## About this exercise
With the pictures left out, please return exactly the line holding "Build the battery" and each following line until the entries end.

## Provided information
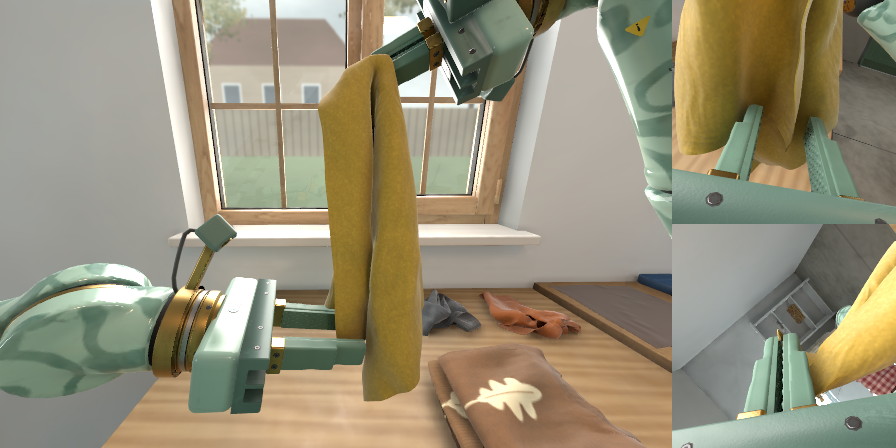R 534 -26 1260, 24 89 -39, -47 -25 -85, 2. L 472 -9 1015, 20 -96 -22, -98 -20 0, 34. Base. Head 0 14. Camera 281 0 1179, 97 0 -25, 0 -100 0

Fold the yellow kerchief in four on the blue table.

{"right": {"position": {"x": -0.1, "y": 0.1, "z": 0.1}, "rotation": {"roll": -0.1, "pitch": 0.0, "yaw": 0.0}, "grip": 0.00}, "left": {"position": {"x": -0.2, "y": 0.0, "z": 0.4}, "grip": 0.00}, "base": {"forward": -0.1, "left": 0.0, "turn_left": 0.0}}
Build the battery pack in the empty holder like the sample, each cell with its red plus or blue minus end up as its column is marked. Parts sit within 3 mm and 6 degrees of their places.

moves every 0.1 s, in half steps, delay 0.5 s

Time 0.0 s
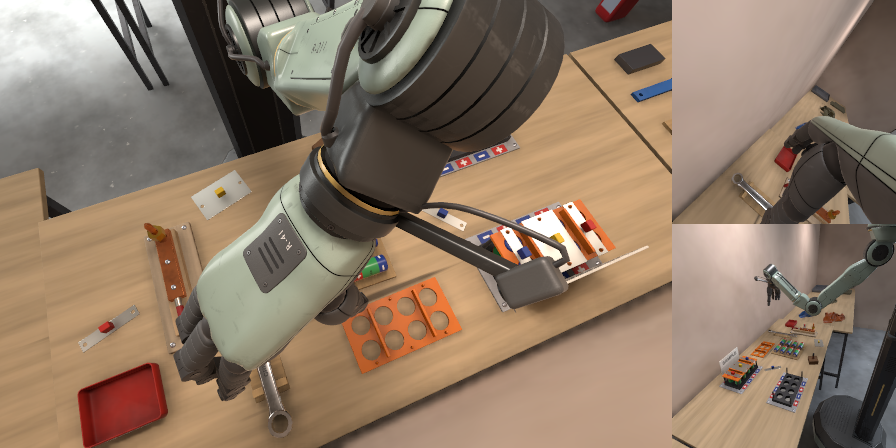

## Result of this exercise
Build the battery pack in the empty holder like the sample, each cell with its red plus or blue minus end up as its column is marked. Parts sit within 3 mm and 6 degrees of their places.

moves every 0.1 s, in half steps, delay 0.5 s

Time 0.0 s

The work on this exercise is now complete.